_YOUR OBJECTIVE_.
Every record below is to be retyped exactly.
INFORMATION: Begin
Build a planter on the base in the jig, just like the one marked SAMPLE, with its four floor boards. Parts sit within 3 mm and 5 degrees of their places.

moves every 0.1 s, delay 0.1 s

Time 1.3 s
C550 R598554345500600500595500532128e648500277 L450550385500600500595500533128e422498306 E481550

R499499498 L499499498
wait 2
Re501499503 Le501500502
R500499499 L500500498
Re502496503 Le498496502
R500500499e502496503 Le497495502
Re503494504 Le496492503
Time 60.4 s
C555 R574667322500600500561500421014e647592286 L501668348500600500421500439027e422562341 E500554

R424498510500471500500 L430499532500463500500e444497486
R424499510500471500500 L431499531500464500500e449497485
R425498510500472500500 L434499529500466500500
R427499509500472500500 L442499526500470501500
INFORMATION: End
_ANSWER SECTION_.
Build a planter on the base in the jig, just like the one marked SAMPLE, with its four floor boards. Parts sit within 3 mm and 5 degrees of their places.

moves every 0.1 s, delay 0.1 s

Time 1.3 s
C550 R598554345500600500595500532128e648500277 L450550385500600500595500533128e422498306 E481550

R499499498 L499499498
wait 2
Re501499503 Le501500502
R500499499 L500500498
Re502496503 Le498496502
R500500499e502496503 Le497495502
Re503494504 Le496492503
Time 60.4 s
C555 R574667322500600500561500421014e647592286 L501668348500600500421500439027e422562341 E500554

R424498510500471500500 L430499532500463500500e444497486
R424499510500471500500 L431499531500464500500e449497485
R425498510500472500500 L434499529500466500500
R427499509500472500500 L442499526500470501500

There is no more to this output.